Eu assistia a tudo isso petrificado. A
cena era impressionante e o meu sangue congelava nas veias. Não esbocei nenhuma
reação enquanto estive observando o ritual. Repentinamente, ela percebeu minha
presença. Fitou-me de uma maneira aterrorizante. O seu olhar denotava ódio, uma
raiva profunda e desejo de matar. Nunca, durante toda a minha vida tinha visto
alguém com um semblante tão carregado de ódio como o daquela mulher. Seria eu o
motivo de tanto ódio? A velha apontou para mim e vociferou algo em uma
linguagem estranha. A voz dela era medonha. Nunca tinha ouvido nada parecido.
Não era uma voz humana, de jeito nenhum! Era um rugido de animal ferido. Por um
instante fiquei paralisado e não pude me mover. Naquele instante pressenti que
algo de muito ruim estaria para acontecer.
Mas
eu não sabia o quê.
Tomado
de profundo horror, arranquei com o carro e saí o mais rápido possível de lá.
Eu estava muito nervoso e não sabia muito bem o motivo. Nunca fui o tipo de
cara que se impressionasse com bobagens, mas agora eu estava assustado. Era
como se eu já soubesse que algum mal me espreitasse. Só a recordação do rosto
da mulher punha meus cabelos em pé.
Havia
algo de muito maléfico por trás daquele rosto horrível. E isso me metia medo!
Voltei
para a loja. Eu me sentia tão abalado que havia até me esquecido de ir ao
supermercado. Tudo me estressava naquele momento: o dinheiro, a velha bruxa, o
trânsito parado, os pedestres, meu carro, o antiquário...

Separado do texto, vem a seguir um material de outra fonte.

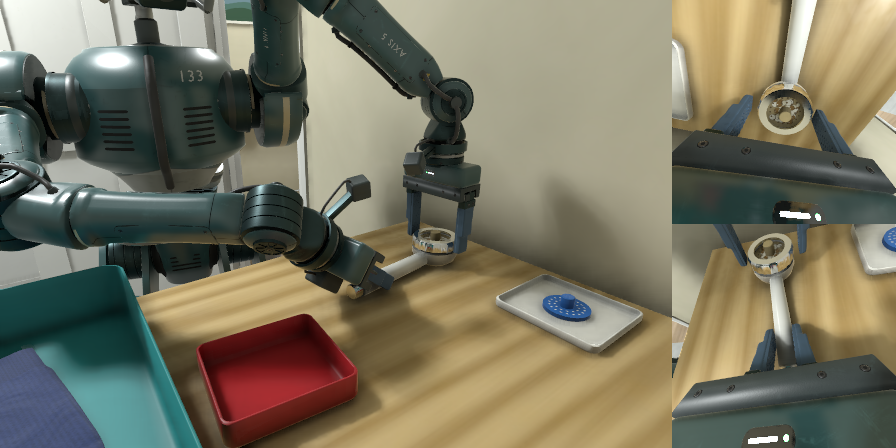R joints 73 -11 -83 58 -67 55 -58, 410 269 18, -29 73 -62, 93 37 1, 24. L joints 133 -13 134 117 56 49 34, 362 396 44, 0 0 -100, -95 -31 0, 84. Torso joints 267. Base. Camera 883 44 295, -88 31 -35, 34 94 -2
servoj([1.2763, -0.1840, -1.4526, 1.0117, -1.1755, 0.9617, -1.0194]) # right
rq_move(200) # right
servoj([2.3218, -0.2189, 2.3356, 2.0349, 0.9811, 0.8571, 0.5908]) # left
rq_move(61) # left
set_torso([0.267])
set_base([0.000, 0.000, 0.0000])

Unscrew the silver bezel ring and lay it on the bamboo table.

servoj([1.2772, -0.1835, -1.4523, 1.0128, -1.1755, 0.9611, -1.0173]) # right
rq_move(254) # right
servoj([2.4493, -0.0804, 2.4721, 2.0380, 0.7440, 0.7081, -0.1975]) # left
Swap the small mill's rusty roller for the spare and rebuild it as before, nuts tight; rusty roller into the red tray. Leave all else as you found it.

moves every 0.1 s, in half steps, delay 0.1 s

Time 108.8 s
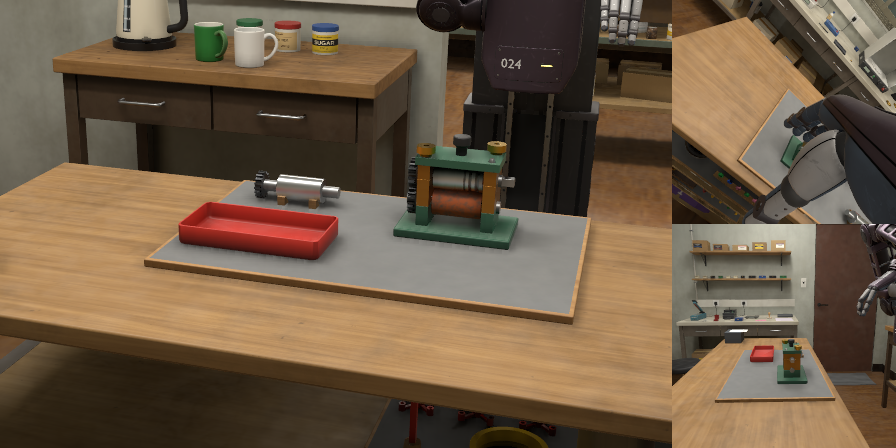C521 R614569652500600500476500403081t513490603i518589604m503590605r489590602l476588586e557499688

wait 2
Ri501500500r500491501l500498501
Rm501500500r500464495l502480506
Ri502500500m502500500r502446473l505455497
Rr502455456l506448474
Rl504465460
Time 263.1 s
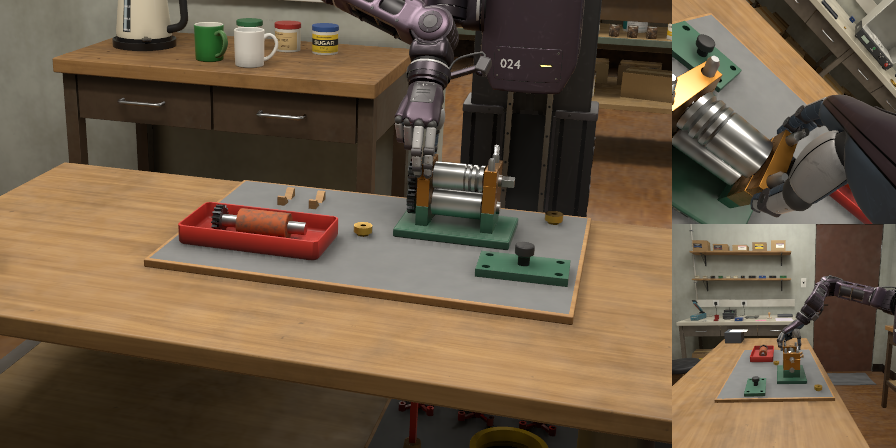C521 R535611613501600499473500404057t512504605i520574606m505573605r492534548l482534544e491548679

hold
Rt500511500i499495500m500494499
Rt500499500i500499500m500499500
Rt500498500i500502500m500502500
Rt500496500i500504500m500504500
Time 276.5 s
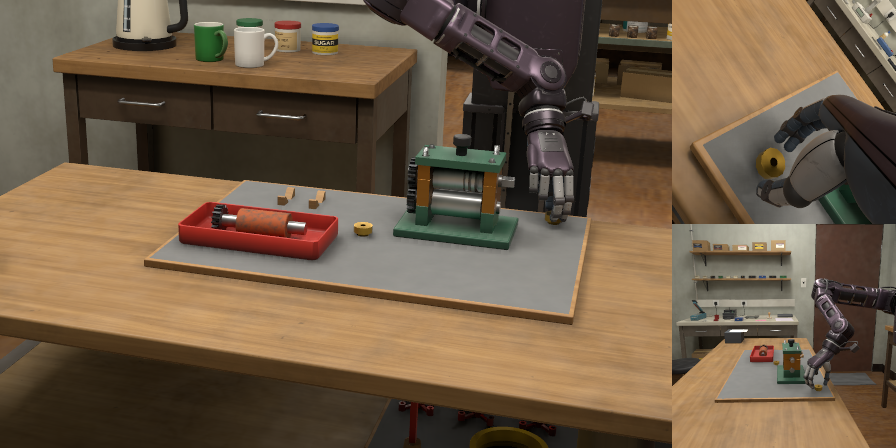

Parei meu carro em frente à loja e
entrei. Deparei-me com Galeno, o advogado pintor-de-rodapé sentado num dos
bancos perto do balcão, acompanhado de dois cavalheiros de aparência distinta.

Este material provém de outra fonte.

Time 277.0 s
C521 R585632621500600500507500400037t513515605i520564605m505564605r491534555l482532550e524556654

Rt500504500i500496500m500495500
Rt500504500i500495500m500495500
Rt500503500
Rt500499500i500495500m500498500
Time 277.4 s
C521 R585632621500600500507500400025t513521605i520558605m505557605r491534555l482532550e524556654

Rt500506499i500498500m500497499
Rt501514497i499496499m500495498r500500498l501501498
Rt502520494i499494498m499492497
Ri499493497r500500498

- Estávamos esperando por você.
- Ah, então finalmente terei meu
dinheiro? Esses são “os compradores”?- respondi com sarcasmo.
- Sim, hoje você receberá seu dinheiro.
Esses senhores não são “os compradores”. São meus amigos, Balthazar e Hector.
O homem identificado como Balthazar era
alto e magro. Vestia um sobretudo preto por cima do terno. Moreno, aparentava
uns trinta anos. Tinha uma expressão gentil, ao apertar minha mão com
cordialidade. Já Hector, era mediano e encorpado. Trajava um terno cinzento e
básico. Os seus cabelos eram muito louros e bem cortados. Devia ter a mesma
idade de seu amigo. Possuía uma expressão de seriedade, mas era possível ver
algo de bondoso por trás de seus olhos verdes. Tinha um aperto de mão firme,
típico de homens determinados.
- Fernando, eu e esses senhores viemos
trazer o seu dinheiro. Ou melhor, levá-lo até ele.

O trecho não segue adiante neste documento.